Some of these organizations and institutions trying to save the girl child are also structurally located in urban areas and only few are located in the rural areas. These few are most times faced with threats and violence by locals who feel threatened by their presence. Some of the traditional and religious leaders have attained a high level of political influence making it difficult to put in place policies that can be enforced to safe the girl child [9,10].


The following recommendations are vital in fighting girl child marriage;

• Various governments need to adopt the December 19, 2011, United Nations General Assembly Resolution 66/170 which declare October 11 as the International Day of the Girl Child, recognizing girls’ rights and the unique challenges girls face around the world.

• Enforcement agencies need to be set up to ensure the nonviolation of girl child rights.

• Continuously synthesize people on the rights of a girl child, the disadvantages of a girl child marriage, benefits of a girl child being educated, emotional and mental balance of both parties before marriage especially at the local level should be carried out. This should be done in various local languages and dialects for proper understanding.

• Governmental and Non-governmental Organizations and institutions need to be structurally stationed at the local levels working together to accomplish better results. There should be a structural platform that the girl child can easily access and seek refuge when her rights are threatened or about to be violated.

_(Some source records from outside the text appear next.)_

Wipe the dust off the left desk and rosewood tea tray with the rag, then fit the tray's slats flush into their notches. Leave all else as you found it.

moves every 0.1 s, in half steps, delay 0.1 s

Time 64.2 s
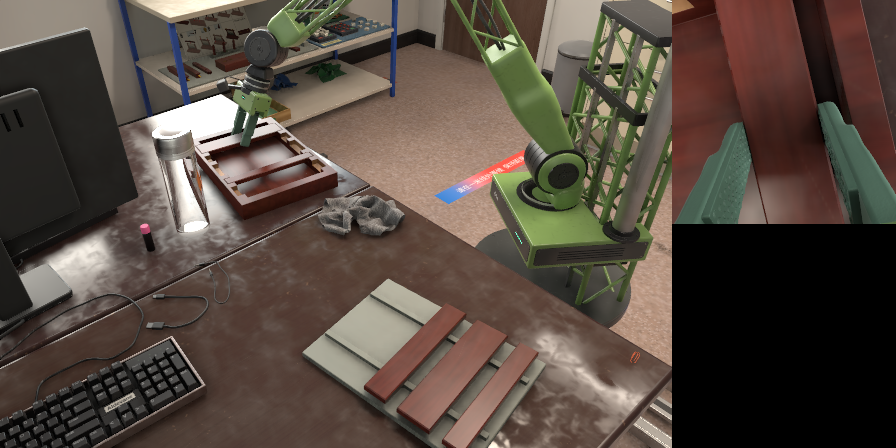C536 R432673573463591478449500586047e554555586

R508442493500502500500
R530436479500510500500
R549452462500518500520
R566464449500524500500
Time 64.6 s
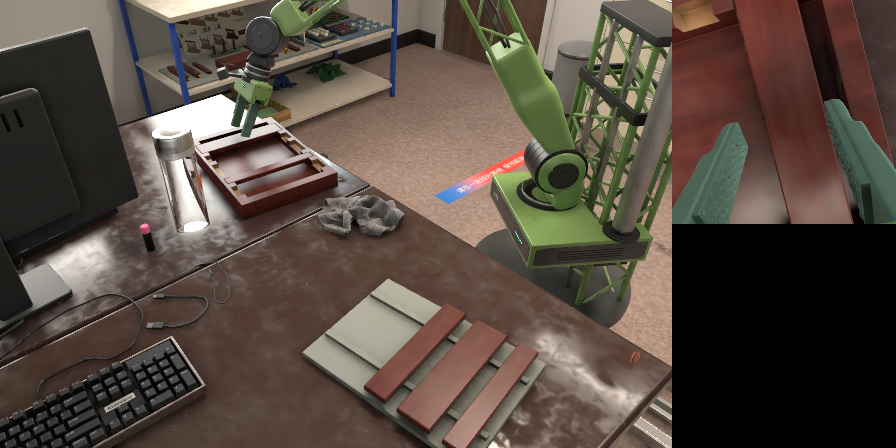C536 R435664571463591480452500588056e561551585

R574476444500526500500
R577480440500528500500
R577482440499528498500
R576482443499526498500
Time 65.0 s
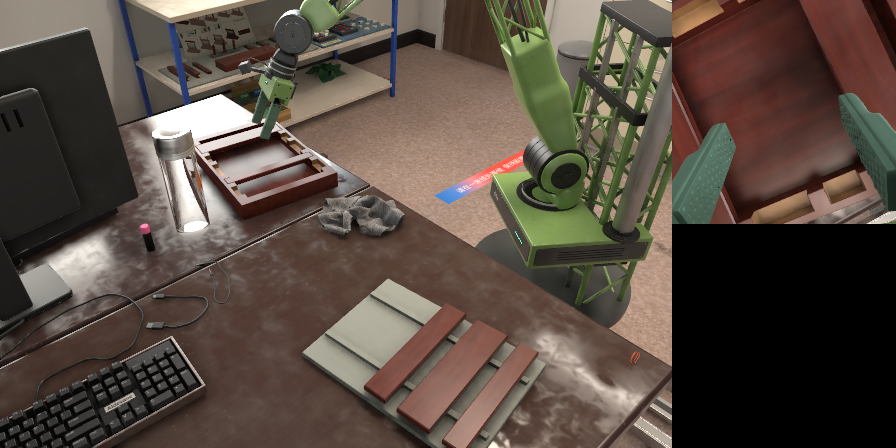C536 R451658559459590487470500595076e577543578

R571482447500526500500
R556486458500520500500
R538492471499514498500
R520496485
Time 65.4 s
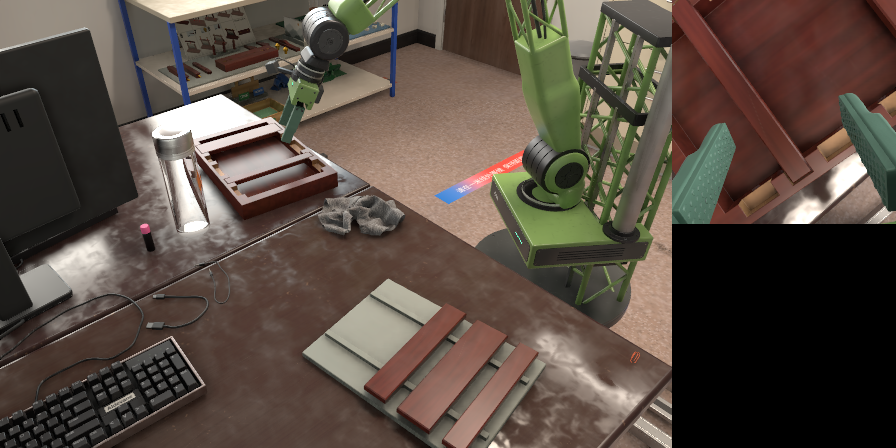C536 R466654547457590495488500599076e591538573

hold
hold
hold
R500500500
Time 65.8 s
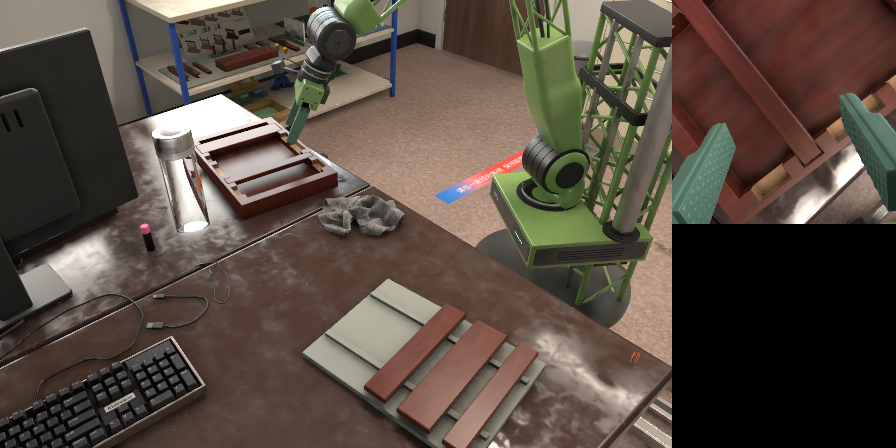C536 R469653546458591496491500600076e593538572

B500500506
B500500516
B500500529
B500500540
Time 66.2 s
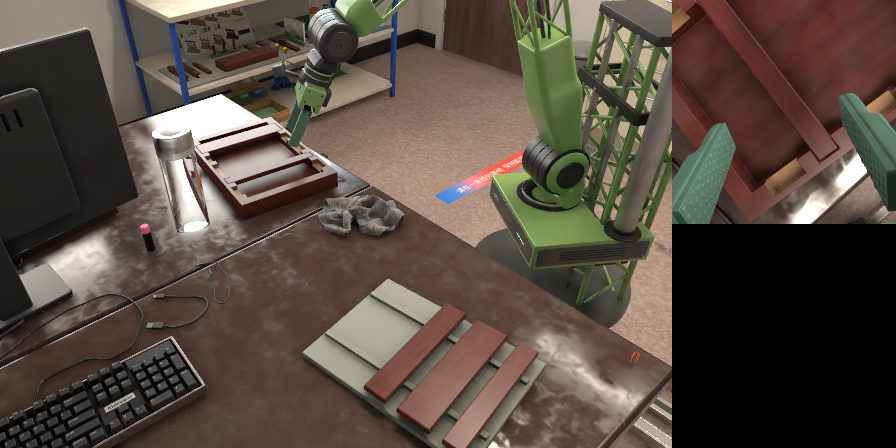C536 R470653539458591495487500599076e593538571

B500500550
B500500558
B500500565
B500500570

• Those who benefits from various successful programs for a girl child should be sent to the local regions to inspire other young girls in pursuing their dreams and visions.

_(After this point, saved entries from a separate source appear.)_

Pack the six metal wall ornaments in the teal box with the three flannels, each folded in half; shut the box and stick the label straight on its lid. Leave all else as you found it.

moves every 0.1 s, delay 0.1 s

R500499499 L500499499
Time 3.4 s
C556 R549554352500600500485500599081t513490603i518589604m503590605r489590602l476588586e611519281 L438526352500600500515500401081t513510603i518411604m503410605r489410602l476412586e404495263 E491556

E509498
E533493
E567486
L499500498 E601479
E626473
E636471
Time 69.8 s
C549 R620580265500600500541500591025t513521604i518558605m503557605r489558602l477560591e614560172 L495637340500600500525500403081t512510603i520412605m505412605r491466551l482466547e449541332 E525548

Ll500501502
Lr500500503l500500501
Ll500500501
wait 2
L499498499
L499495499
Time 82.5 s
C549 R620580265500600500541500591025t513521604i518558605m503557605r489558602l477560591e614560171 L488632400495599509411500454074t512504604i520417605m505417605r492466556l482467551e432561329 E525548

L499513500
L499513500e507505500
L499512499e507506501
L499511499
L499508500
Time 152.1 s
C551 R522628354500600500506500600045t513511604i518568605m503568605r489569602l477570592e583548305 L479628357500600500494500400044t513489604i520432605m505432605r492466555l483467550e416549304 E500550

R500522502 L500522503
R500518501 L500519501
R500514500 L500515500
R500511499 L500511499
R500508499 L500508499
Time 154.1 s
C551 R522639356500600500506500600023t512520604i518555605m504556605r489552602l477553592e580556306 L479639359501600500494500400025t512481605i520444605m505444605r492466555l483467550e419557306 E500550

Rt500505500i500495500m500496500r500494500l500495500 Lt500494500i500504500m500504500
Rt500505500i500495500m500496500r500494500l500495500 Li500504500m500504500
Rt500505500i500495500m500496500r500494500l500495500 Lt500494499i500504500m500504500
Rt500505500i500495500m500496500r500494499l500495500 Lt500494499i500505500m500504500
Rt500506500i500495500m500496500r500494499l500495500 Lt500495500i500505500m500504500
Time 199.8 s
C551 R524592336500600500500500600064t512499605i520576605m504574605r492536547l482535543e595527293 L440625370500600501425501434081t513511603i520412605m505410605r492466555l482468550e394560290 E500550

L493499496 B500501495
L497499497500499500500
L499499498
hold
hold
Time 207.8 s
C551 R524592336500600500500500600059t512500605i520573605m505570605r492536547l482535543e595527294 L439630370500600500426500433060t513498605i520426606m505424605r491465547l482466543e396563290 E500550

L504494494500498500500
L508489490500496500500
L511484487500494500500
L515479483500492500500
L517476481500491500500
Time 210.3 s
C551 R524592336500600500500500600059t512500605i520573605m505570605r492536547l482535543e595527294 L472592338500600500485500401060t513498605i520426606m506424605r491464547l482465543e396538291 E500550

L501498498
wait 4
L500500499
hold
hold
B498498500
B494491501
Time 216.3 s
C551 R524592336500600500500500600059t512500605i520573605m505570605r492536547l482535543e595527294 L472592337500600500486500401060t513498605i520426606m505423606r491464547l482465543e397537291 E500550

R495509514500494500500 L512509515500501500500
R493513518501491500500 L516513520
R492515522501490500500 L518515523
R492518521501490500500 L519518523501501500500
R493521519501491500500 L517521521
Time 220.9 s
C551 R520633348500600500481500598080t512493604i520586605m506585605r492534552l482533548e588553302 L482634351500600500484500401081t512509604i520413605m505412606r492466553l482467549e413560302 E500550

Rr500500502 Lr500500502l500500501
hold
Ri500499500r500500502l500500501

While a number of this girl child have been forced to take laws into their hands by killing their enforced husbands, committing suicide or running away to nowhere in particular, when caught, they have had to face capital punishments and public humiliation. They are also been forced to early child birth which has had adverse effects on them medically and emotionally. It is therefore imperative to say that drastic actions with a united joint effort from all stakeholders need to be put in place in-other to stop these cultural defects.

Author Biography

Born on the 27th of March, 1989 in Lagos, Nigeria, Emmanuel attended Corolla International Nur/Pry School in Lagos State, Nigeria and had is secondary education at Lighthouse International Secondary School in Lagos, Nigeria. He proceeded to Babcock University where he attained his Bachelor’s degree in International Law and Diplomacy. He was a member of different committees and associations while at Babcock University and later became the President of the Student Association of his department with an outstanding performance that drew the attention of several international institutions and bodies such as the Nigerian Institute of International Affairs which donated over 300 books to the department library. He also organized a student lecture exchange program with the University of Pretoria, South Africa with the assistance of the South Africa High Commission in Nigeria. In 2013, Due to his outstanding performance while he was the president earned him an appointment has a member of the Planning and Strategy Committee of the Nigerian Society of International Law where he served has the student representative for 4 years. In 2015, he was also appointed has a Country Director for Ghana International Model United Nations before embarking on a Master’s program in International Relations in 2017 at the European University of Lefke, Northern Cyprus where he emerged has the best student in his department with high honors. In 2018 he published an article titled ‘The Sensitivity of Cultural Identity: A Focus on Cameroon’ and has other publications on culture under review.